For posterity and the benefit of future applicants, my older research statements (graduate school, etc.) are also available.

My graduate school research statement is also publicly available (5 pages).

The best (mostly current) overview of my research is given in my thesis summary (4 pages). The piece is a non-mathematical, but still somewhat technical, overview of my dissertation.

The best mathematical overview of my research for general audiences is given in this piece (5 pages). Here the focus is less on applications and implications, and more on intuition for the deeper mathematical connections between my various areas of study. Results are selected for elegance and simplicity, and the piece should be broadly accessible to all audiences with a basic grounding in probability and statistics.

## Research Overview

In my research, I strive to strike a delicate balance between theory and practice.
On the theory side, my work primarily lies in sample complexity analysis for machine learning algorithms, as well as time complexity analysis and probabilistic guarantees for efficient sampling-based routines in randomized algorithms and statistical data science [1] [2] [3] [4].
In addition to statistical analysis, much of my work deals with delicate computational questions, like how to optimally characterize and estimate the sample-complexity of various estimation tasks (with applications to oblivious algorithms, which achieve near-optimal performance while requiring limited *a priori* knowledge), as well as the development of fair-PAC learning, with the accompanying computational and statistical reductions between classes of learnable models.

On the practical side, much of my early work was led by the observation that modern methods in statistical learning theory (Rademacher averages and localized Rademacher averages) often yield vacuous or unsatisfying guarantees, so I strove to understand why, and to show sharper bounds, with particular emphasis on constant factors and performance in the *small sample setting*. From there, I have worked to apply statistical methods developed for these approaches to myriad practical settings, including statistical data science tasks, and the analysis of machine learning, and more recently, fairness sensitive machine learning algorithms.
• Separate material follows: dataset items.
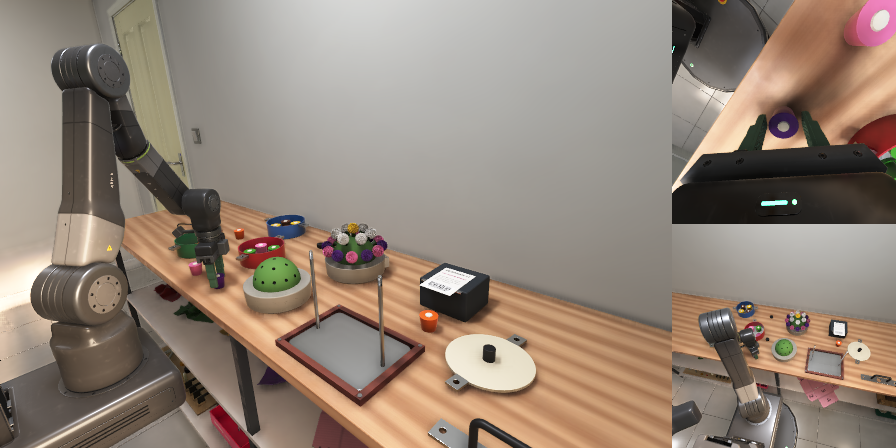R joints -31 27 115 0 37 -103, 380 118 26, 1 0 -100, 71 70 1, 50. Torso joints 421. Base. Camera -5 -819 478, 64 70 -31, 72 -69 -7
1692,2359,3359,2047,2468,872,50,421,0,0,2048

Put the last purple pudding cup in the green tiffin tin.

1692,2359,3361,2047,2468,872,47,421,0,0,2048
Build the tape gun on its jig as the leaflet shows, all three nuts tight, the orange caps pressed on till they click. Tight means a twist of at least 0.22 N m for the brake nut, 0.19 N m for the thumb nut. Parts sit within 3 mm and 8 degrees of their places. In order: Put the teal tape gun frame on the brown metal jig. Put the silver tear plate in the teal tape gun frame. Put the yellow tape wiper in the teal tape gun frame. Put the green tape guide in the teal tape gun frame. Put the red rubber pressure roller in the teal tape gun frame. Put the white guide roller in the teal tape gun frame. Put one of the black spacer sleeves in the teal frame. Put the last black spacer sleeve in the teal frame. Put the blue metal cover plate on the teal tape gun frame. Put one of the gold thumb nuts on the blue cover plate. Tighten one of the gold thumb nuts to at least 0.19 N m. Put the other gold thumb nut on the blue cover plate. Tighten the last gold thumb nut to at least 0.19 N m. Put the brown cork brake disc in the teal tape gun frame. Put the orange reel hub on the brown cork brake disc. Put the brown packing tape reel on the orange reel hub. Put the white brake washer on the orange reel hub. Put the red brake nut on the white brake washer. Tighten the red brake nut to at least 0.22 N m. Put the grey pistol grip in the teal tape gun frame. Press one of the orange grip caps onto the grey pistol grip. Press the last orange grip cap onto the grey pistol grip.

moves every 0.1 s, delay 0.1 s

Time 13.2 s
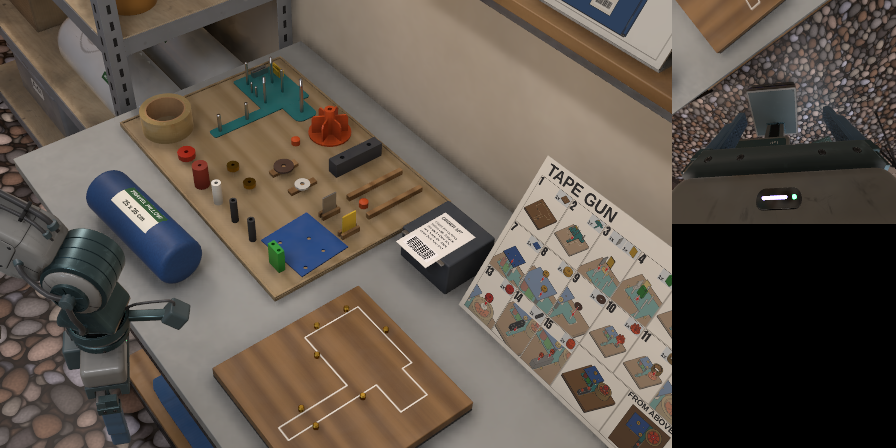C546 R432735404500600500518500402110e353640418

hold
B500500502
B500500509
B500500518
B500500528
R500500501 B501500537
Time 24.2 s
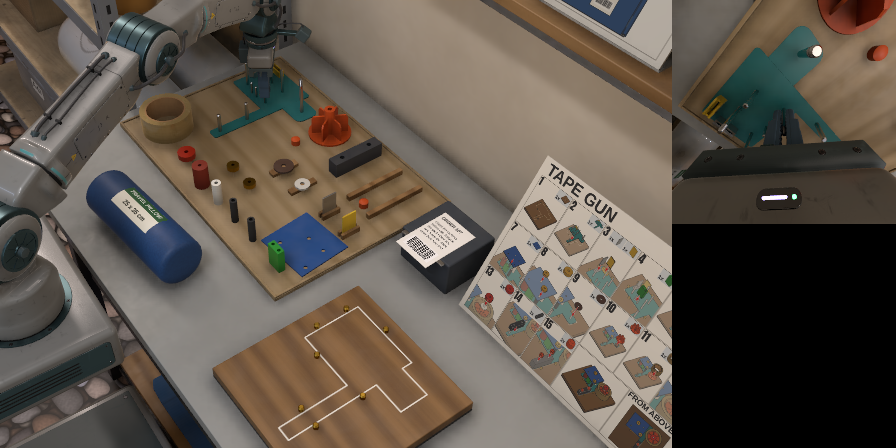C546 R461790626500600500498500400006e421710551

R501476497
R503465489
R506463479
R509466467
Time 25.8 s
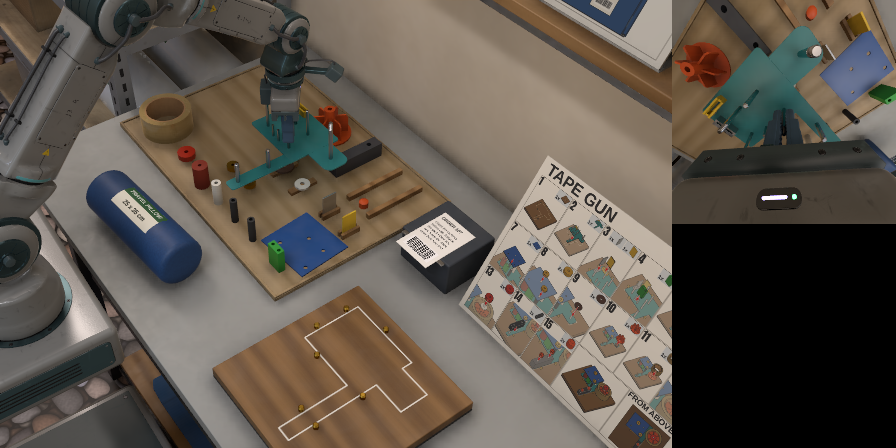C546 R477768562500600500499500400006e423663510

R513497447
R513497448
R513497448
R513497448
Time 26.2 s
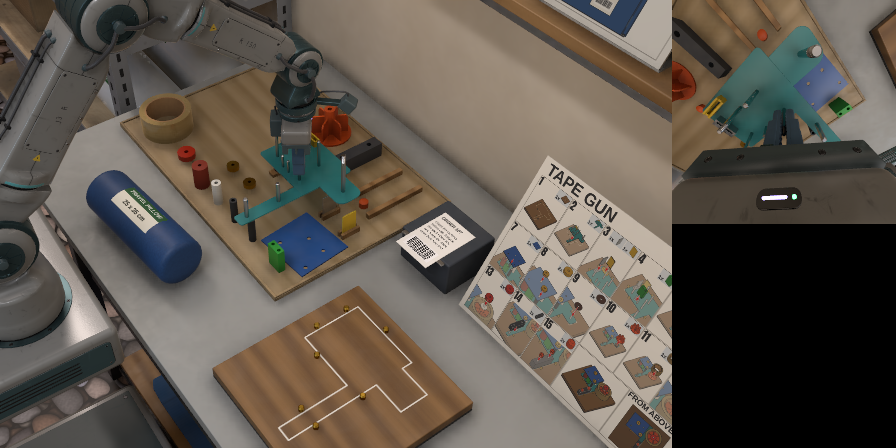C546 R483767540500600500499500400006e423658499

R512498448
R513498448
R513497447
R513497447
By blurring the line between theory and practice, I have been able to adapt rigorous theoretical guarantees to novel settings. For example, my work on adversarial learning from weak supervision stemmed from a desire to apply statistical learning theory techniques in absentia of sufficient labeled data. Conversely, I have also been able to treat theoretical problems that previously seemed unmotivated or irrelevant; my work in fair machine learning led to the fair-PAC learning formalism, where power-means over per-group losses (rather than averages) are minimized. The motivation to optimize power-means derives purely from the economic theory of cardinal welfare, but the value of this learning concept only becomes apparent when one observes that many of the desirable (computational and statistical) properties of risk minimization directly translate to power-mean minimization.